China loves to keep the pot boiling with countries it perceives as a potential rival. That much ought to be clear from the way it has dealt with India in recent years. On the whole this can be said to be the tenor of the relationship since the PRC’s formation in 1949. The turbulence is a statement by Beijing that all is not well and India must not assume that it is.
The visa denial to Lt. General B. S. Jaswal, head of the Northern Command, is a sign that China can find an ever new theme to further complicate the already complex web of India-China differences where even the first knot is yet to be opened in three decades of talks. The game is being played at multiple levels with Jammu and Kashmir — deemed by China as an area of `international dispute’ in the manner of Arunachal — a relatively recent diplomatic gambit. It is a gambit that is not new, however, and was first introduced some years ago when the mutually planned visit to Ladakh by the PLA Commander of the Lanzhou Military Region that covers Xinjiang opposite J&K was cancelled at the last moment by China on the ground that Pakistan had protested claiming that the territory is disputed. It was followed soon after by visa denial to an official of the state on similar grounds. Thereafter the Chinese embassy invented the new method of giving stapled visas. Meanwhile, through the 1990s, the official weekly Beijing Review continued to show in its maps J&K as being outside India. Simultaneously, the PLA enhanced its road and rail building work in Pakistan-occupied Kashmir with little hint that China considered the area disputed and that such activities were grossly illegitimate given India’s legal sovereignty.
All this has been well known to the decision-makers in New Delhi. They played down the problems for the past decade in the expectation that deepening engagement would influence attitudes at the top level in China and thereby enable hardened positions to soften. This has unfortunately not happened. If the liberals in the political class believed that since trade ties have flourished and has touched $ 60 billion — with the bulk of it in Chinese exports – or that since its construction, power and telecom companies have had another $ 25-30 billion in business contracts, a modicum of moderation in Chinese posture on critical issues would follow, they would be hugely disappointed. There has been no moderation on the territorial and other differences that continue to dog the relationship. It is also a message for those in the political class handling international trade and environmental issues who believed that a basis has been found in `a united front’ that would bring gains in bilateral relations.

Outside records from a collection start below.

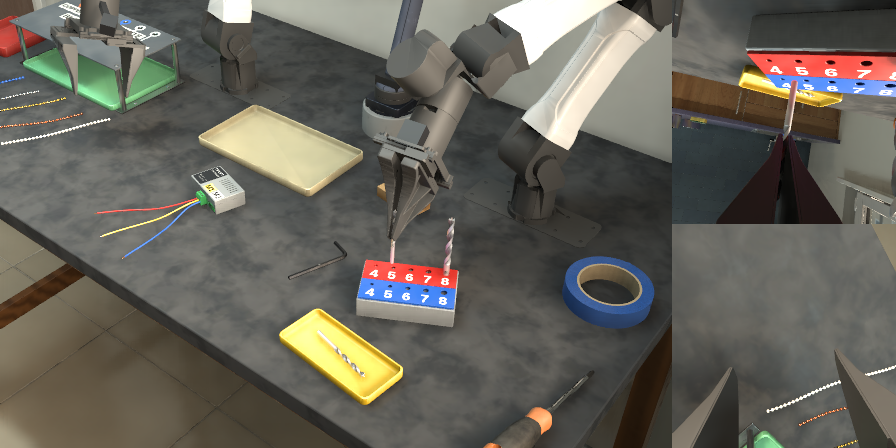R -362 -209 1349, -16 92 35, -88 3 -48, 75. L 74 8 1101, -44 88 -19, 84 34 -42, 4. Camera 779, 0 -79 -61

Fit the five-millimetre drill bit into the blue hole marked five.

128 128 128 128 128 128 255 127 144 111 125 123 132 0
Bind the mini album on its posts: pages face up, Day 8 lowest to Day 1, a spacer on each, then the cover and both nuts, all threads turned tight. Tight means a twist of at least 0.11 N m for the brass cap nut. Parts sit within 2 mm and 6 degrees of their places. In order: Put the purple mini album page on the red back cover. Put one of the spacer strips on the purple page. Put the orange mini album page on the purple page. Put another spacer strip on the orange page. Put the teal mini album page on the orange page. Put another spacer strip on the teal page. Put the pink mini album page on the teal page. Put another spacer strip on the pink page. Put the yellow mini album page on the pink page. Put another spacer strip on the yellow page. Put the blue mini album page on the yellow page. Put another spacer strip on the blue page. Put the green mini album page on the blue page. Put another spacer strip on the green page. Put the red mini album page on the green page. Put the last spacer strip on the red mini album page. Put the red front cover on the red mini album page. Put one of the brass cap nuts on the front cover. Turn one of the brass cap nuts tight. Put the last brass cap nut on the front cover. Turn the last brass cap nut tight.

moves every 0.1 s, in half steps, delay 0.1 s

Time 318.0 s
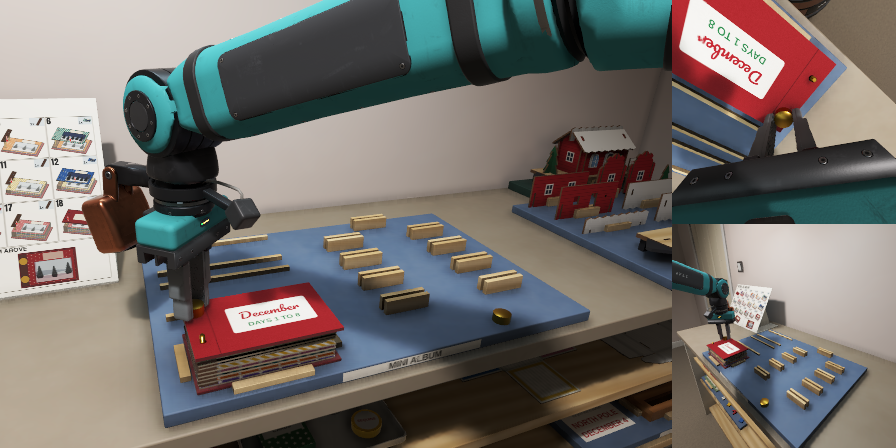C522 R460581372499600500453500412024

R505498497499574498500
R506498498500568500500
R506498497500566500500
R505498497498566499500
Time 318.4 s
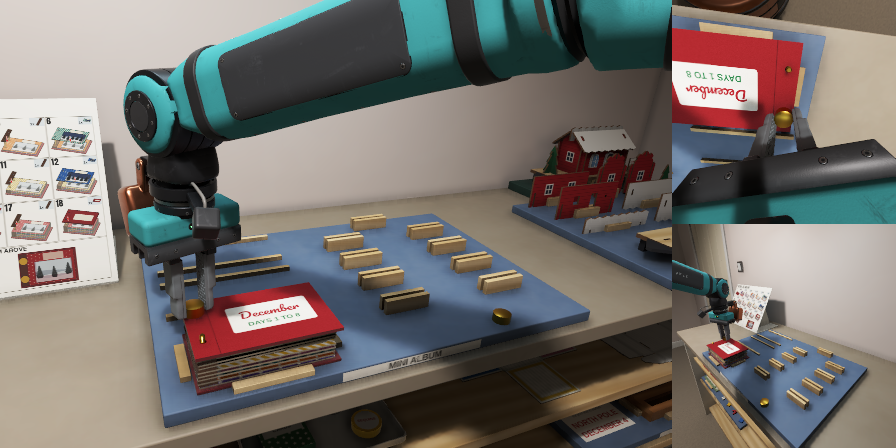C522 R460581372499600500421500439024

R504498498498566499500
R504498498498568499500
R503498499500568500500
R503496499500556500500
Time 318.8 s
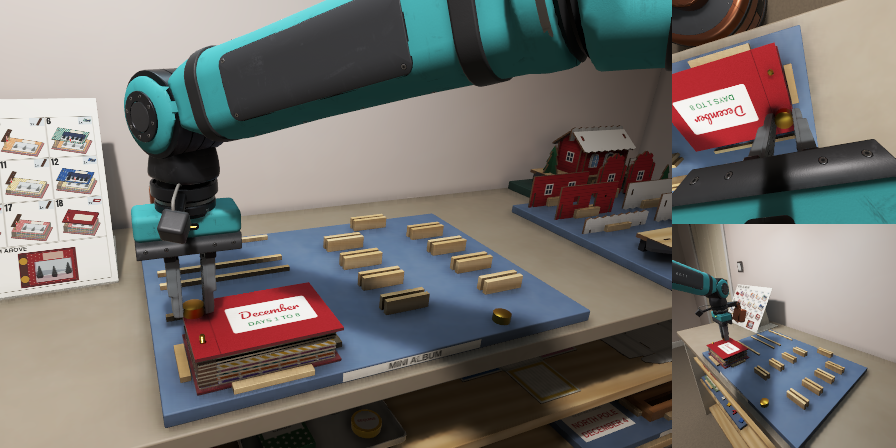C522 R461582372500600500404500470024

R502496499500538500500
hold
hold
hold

China has a long list of demands. It wants Arunachal to be handed over — at least Tawang and a few more areas; it wants the Dalai Lama to be sent back to Beijing where his struggle for the rights of the Tibetan people and Tibetan autonomy will be silenced; it wants to retain most of what it has forcibly occupied in Ladakh extending well beyond even its official claim line of 1956; it wants Nepal’s neutrality; it wants India not to have close ties with the United States; it wants to further open India’s market for its companies; and so on and so forth. It is unhappy that India is not doing enough. It thus keeps the pressure on. It opposes India’s entry into the Security Council as a permanent member, opposes World Bank and IMF project loans for development programmes in Arunachal and may soon do the same with J&K, it wants India out of the East Asia regional process, it dismisses India’s legal sovereignty in PoK, it steadily builds military pressure points in Tibet, and sustains strategic pressures through its alliance with Pakistan. This is hard-nosed realpolitik. It is also similarly engaged with Japan in the Pacific and the Southeast Asian states in the South China Sea.
India has made two unilateral concessions to China already. It recognized Taiwan as a part of China and then accepted Tibet to be part of China without seeking any reciprocity on its own territorial integrity. Since China sees them as no concessions at all, there has been no diplomatic gain from such a gesture. India did not insist that China recognize its own territorial order in return, and treat J&K and NEFA (Arunachal) as part of India. India’s repeated reiteration that Tibet is a part of China has not helped to clinch the territorial bargain. There has neither been corresponding reciprocity from China nor has it helped in building trust.
India thus needs to nuance its current strategy. Given the importance of the relationship both engagement and balancing remain crucial for bilateral and regional stability. India also needs to indicate what its core interests are. The cancelling of military exchanges is to be expected. But wider steps may be needed to ensure that a comprehensive dialogue on a series of intertwined disputes takes place and leads to a resolution. India needs to adhere to strict reciprocity on all diplomatic issues with China. Unilateral concessions do not help. Two, it needs to raise the level of ties with Taiwan and invite a Ministerial team for talks on trade and investments. Three, it would be useful to open discussions on increasing Chinese assertive behaviour across Asia with select Southeast Asian states such as Indonesia, Vietnam, the Philippines, Singapore and with Japan and the United States. These are all concerned about the growing gulf between Chinese peace and harmony rhetoric and its actions. Finally, India should stop saying Tibet Autonomous Region is part of China till Beijing accepts Arunachal and J&K as integral parts of India.
It is important for India and Asia that India-China relations are taken forward and long-term stability is maintained. But China needs to feel the same way.